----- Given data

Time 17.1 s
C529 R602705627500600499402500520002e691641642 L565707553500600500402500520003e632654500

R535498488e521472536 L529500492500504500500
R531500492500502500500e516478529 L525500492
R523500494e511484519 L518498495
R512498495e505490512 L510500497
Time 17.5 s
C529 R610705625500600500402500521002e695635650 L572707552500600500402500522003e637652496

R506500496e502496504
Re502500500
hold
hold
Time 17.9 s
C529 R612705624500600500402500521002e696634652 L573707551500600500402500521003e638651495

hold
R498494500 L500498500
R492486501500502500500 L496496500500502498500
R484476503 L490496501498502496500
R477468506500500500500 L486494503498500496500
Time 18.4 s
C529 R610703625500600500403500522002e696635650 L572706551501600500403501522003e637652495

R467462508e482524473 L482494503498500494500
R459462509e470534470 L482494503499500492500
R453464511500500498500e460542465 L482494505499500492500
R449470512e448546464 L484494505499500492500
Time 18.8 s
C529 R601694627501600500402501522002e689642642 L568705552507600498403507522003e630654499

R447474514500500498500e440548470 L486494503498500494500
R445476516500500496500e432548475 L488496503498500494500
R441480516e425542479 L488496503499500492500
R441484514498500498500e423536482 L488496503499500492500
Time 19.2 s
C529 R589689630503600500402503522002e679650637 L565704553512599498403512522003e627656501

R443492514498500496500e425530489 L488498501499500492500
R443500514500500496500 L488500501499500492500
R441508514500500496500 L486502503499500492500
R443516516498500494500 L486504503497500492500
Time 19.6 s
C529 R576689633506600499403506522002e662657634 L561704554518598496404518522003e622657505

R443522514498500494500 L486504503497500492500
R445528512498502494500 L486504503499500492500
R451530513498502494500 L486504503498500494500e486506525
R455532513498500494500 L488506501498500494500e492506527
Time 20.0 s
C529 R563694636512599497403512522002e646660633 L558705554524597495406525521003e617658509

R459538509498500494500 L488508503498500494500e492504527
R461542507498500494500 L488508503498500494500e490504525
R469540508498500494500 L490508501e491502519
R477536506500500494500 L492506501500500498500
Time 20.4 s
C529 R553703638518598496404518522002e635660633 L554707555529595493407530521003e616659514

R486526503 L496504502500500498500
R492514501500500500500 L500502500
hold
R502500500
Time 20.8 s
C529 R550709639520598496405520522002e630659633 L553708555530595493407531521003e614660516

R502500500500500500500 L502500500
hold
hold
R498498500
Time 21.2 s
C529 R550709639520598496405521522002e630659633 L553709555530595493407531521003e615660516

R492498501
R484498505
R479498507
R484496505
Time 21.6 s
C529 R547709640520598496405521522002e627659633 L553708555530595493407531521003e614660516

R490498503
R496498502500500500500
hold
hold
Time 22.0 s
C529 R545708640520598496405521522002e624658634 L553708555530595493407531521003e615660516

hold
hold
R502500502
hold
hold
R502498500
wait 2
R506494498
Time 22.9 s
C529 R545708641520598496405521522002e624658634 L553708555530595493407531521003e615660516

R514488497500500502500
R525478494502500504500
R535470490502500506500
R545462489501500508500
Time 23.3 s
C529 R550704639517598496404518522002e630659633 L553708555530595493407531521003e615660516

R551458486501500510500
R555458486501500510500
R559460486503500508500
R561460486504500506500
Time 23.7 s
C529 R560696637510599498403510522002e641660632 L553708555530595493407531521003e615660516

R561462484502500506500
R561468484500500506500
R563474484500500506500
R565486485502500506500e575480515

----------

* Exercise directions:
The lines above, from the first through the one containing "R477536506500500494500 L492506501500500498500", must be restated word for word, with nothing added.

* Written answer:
Time 17.1 s
C529 R602705627500600499402500520002e691641642 L565707553500600500402500520003e632654500

R535498488e521472536 L529500492500504500500
R531500492500502500500e516478529 L525500492
R523500494e511484519 L518498495
R512498495e505490512 L510500497
Time 17.5 s
C529 R610705625500600500402500521002e695635650 L572707552500600500402500522003e637652496

R506500496e502496504
Re502500500
hold
hold
Time 17.9 s
C529 R612705624500600500402500521002e696634652 L573707551500600500402500521003e638651495

hold
R498494500 L500498500
R492486501500502500500 L496496500500502498500
R484476503 L490496501498502496500
R477468506500500500500 L486494503498500496500
Time 18.4 s
C529 R610703625500600500403500522002e696635650 L572706551501600500403501522003e637652495

R467462508e482524473 L482494503498500494500
R459462509e470534470 L482494503499500492500
R453464511500500498500e460542465 L482494505499500492500
R449470512e448546464 L484494505499500492500
Time 18.8 s
C529 R601694627501600500402501522002e689642642 L568705552507600498403507522003e630654499

R447474514500500498500e440548470 L486494503498500494500
R445476516500500496500e432548475 L488496503498500494500
R441480516e425542479 L488496503499500492500
R441484514498500498500e423536482 L488496503499500492500
Time 19.2 s
C529 R589689630503600500402503522002e679650637 L565704553512599498403512522003e627656501

R443492514498500496500e425530489 L488498501499500492500
R443500514500500496500 L488500501499500492500
R441508514500500496500 L486502503499500492500
R443516516498500494500 L486504503497500492500
Time 19.6 s
C529 R576689633506600499403506522002e662657634 L561704554518598496404518522003e622657505

R443522514498500494500 L486504503497500492500
R445528512498502494500 L486504503499500492500
R451530513498502494500 L486504503498500494500e486506525
R455532513498500494500 L488506501498500494500e492506527
Time 20.0 s
C529 R563694636512599497403512522002e646660633 L558705554524597495406525521003e617658509

R459538509498500494500 L488508503498500494500e492504527
R461542507498500494500 L488508503498500494500e490504525
R469540508498500494500 L490508501e491502519
R477536506500500494500 L492506501500500498500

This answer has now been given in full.